Beat Impulse Buying

5 Ways to Beat Impulse Buying

Trying to save money to reach a financial goal is an excellent way to improve your life in general. As you learn the power of your own finances, you can use the knowledge to build a better future.

One of the most common reasons people have debt, though, isn’t because they have too many nice things. It’s actually due to a phenomenon called “impulse buying.”

As the term implies, impulse buying refers to spending money without planning to do so ahead of time.

Maybe you’re an emotional spender and shopping makes you feel better when you have the blues. Or you’re innocently standing in line at the grocery store and you just have to buy that candy bar that’s calling your name.

Whenever you buy something without thinking it through, you’ve become an impulse buyer. It may not sound like a big deal, but every little bit adds up, and it could add up to that goal you were trying to reach.

To curb your impulse buying tendencies and get rid of them forever, try these five action steps to financial success.

1. Develop a “Buy on Sale” Mentality

Shopping for sales, if you do it right, will limit your spending. This doesn’t mean that any time you see something on sale you buy it. It’s not a bargain if it doesn’t serve a purpose or ends up sitting around collecting dust.

When you develop a “shop on sale” mindset, what you’re doing is training yourself to hold out and put a little effort into the purchase. First, look for a discount or coupon. If you’re shopping online, try to find a better deal elsewhere.

Taking a few minutes to look for sales instead of instantly adding an item to your cart gives you a chance to make sure you really want to spend the money. If you can’t find a coupon, wait until your purchase goes on sale.

By the time you find your discount or get the sale, you may have changed your mind.

2. Set Spending Boundaries

Disciplining yourself with your spending habits is important. Only you know where your weak points are. If you’re not sure, pay attention the next time you start shopping.

Some of the most common impulse buying situations are when we engage in:

  • Middle of the night online shopping
  • Emotional binging
  • Keeping up with the Jones’ (someone else has it, so we have to have one, too)
  • Pressure-purchase sales tactics

Set boundaries for yourself and stick to them. For instance, if it’s over ten dollars, wait 24 hours to buy it. Increase the wait time as the item’s cost goes up.

Credit card debt is a huge problem, in part due to impulse spending. Another boundary you might want to establish is if you can’t pay cash (debit card) for it, don’t buy it.

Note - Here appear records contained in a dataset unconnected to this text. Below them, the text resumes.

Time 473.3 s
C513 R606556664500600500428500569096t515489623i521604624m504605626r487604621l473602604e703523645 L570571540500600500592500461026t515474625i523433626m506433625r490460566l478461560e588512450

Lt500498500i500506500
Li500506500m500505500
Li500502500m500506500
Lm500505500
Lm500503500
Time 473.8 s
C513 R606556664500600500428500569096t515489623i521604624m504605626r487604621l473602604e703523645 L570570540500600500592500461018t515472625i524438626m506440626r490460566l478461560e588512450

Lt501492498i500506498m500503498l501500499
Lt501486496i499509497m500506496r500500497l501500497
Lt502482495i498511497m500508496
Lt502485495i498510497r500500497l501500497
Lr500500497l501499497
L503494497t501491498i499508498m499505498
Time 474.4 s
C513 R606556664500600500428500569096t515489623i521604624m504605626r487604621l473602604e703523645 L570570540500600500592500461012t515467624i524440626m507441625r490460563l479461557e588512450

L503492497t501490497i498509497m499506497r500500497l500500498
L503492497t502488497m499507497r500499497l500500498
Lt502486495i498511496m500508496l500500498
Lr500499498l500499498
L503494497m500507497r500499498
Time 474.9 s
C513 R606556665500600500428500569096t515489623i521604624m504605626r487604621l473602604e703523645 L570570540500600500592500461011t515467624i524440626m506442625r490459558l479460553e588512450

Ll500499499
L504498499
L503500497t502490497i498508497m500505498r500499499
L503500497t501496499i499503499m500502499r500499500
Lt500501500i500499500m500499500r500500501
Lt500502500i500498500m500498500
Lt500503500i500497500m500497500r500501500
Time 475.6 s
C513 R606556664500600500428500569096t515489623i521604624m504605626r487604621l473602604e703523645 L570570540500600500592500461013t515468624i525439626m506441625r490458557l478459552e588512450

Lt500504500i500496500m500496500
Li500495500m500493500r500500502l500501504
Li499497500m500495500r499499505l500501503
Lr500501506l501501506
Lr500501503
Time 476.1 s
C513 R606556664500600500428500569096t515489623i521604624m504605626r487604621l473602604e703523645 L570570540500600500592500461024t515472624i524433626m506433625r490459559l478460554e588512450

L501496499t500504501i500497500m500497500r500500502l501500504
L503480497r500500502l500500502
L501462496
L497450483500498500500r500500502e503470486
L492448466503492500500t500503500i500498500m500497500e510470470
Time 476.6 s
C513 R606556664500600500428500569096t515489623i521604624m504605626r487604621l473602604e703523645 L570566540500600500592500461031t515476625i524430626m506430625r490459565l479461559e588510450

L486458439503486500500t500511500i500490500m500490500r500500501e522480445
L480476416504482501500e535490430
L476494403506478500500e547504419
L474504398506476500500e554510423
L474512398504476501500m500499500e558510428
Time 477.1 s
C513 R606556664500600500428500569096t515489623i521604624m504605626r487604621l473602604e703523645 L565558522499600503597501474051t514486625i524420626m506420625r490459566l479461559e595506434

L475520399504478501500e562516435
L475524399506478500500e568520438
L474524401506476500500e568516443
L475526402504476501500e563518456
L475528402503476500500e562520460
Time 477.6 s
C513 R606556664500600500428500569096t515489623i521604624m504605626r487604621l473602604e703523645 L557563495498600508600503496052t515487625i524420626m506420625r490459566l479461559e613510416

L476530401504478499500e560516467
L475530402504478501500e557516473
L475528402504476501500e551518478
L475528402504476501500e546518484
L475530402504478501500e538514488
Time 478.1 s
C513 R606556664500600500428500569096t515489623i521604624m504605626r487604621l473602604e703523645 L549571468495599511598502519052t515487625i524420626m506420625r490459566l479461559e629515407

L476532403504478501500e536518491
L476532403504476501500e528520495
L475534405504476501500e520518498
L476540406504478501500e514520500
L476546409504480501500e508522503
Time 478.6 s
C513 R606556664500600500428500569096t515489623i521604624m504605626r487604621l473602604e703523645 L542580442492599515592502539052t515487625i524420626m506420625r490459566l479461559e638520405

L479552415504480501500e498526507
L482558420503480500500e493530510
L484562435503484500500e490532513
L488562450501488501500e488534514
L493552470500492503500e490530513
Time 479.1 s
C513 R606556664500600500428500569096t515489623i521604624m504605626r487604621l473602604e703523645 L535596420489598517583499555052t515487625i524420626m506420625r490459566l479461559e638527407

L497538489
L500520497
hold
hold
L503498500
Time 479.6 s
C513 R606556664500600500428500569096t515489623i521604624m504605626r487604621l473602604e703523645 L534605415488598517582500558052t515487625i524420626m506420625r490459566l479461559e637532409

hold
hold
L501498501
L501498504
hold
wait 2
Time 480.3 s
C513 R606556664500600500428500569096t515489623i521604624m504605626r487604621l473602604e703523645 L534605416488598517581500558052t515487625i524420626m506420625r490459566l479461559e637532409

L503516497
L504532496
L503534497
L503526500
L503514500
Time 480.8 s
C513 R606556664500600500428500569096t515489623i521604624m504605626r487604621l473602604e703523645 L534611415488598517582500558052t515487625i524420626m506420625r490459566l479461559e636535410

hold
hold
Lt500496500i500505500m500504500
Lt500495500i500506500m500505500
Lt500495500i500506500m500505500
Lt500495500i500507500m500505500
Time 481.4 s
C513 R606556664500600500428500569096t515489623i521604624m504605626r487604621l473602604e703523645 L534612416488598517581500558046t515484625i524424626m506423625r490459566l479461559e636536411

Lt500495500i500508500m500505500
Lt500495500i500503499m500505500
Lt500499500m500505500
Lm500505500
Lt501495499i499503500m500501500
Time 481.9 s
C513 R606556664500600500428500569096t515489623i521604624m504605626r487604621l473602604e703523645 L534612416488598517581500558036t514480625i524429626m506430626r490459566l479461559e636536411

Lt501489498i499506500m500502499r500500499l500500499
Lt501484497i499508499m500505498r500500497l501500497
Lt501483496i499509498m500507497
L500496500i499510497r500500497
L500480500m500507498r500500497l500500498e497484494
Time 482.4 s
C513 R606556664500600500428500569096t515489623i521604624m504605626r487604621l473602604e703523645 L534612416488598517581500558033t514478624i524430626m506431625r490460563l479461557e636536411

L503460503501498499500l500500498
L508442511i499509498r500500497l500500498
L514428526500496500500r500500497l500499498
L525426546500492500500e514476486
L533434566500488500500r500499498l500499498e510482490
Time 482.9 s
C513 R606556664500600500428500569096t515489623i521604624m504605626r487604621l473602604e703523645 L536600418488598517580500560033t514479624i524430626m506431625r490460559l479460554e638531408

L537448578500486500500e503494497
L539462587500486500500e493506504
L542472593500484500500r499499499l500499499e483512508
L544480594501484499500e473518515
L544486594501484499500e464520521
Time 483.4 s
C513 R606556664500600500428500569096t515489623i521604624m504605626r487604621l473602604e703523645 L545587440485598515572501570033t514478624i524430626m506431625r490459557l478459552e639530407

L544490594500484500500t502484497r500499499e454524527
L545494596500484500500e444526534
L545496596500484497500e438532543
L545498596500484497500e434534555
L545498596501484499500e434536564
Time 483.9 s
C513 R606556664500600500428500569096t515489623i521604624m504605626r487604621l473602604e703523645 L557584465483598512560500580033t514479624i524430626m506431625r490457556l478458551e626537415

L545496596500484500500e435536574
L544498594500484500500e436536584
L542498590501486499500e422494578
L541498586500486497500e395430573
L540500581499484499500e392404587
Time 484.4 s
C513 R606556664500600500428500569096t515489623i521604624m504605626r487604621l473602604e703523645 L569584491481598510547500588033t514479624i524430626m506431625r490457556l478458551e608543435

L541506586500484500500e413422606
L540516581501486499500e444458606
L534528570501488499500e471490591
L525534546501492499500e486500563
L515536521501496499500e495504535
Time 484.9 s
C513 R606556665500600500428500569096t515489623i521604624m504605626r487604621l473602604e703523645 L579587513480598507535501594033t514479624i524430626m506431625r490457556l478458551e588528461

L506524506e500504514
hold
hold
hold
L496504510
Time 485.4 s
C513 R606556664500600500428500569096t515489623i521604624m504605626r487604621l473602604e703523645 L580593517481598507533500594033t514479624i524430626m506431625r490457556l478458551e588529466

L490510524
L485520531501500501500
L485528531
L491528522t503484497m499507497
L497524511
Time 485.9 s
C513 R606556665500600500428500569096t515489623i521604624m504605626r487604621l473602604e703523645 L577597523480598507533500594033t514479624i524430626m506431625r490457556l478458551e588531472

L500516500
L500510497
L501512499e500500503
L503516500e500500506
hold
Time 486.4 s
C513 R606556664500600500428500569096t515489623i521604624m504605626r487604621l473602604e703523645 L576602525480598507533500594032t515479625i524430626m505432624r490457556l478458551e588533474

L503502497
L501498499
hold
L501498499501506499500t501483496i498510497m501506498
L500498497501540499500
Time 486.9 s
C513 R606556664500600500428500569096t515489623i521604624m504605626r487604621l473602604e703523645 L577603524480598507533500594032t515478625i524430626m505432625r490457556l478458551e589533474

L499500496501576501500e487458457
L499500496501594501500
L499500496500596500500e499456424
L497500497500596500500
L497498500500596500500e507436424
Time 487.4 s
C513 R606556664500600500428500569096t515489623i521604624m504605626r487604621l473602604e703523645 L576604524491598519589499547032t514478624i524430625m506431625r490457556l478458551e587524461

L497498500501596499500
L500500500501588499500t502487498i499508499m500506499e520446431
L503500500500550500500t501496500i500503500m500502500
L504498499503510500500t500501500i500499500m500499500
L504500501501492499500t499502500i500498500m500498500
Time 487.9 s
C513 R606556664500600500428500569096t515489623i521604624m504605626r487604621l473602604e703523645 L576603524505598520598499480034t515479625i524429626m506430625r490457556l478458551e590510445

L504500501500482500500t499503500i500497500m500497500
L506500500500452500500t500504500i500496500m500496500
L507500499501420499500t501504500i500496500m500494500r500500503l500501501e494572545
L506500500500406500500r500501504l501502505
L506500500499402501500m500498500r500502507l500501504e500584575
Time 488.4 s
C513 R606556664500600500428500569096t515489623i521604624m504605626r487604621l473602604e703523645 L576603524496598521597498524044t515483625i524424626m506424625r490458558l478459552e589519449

Recognizing where you need boundaries is the first step in setting them!

3. Plan Ahead

The saying goes, “Failing to plan is planning to fail.” In terms of your finances, this is really on point. If you fail to plan for your shopping trip, you’re planning to waste money.

One of the first things to get comfortable with in planning ahead is meal prep. If you take an hour or two once a week to decide on the meals for your week, then check grocery ads for the cheapest sales, you’ve saved so much time!

Your shopping list is made and there is no more “What do you want to eat?” “I don’t know, what do you want to eat?” conversational stress!

Plus, when you plan ahead, you can use apps like Rakuten (formerly Ebates) and Ibotta to get cash back or earn gift cards.

4. Don’t Shop Distracted

You may have seen shows where the distracted parent is on the phone, pushing the grocery cart. Meanwhile, the child is throwing everything in it and the parent has no idea until they go to check out.

This scenario is used in movies and TV shows often because it’s so relatable. Distracted shopping is the perfect situation for impulse buying to occur.

When you are spending money, stay focused on that activity. This keeps you from making “accidental” purchases and neglecting your grocery list.

5. Know Your Weaknesses

We all have our weak spots when it comes to shopping. For some people, it’s anything to do with their favorite sport. For others, it’s the newest promise to youthful skin or weight loss.

What’s your impulse buying danger area? What can any salesperson talk you into getting without much trouble? Those are the places you need to avoid until you’ve built up your boundary mentality strong enough to say no to temptation!

While you’re working on this wallet-tightening, stay away from stores that test your willpower. It’s okay to be weak, as long as you’re working on improving!

Conclusion

Saving money by avoiding impulse buying is a smart financial move. Every dollar you walk away from spending is more that you can put toward your goals.

Eventually, financial stability and independence will be yours, and you won’t even be interested in impulse buys!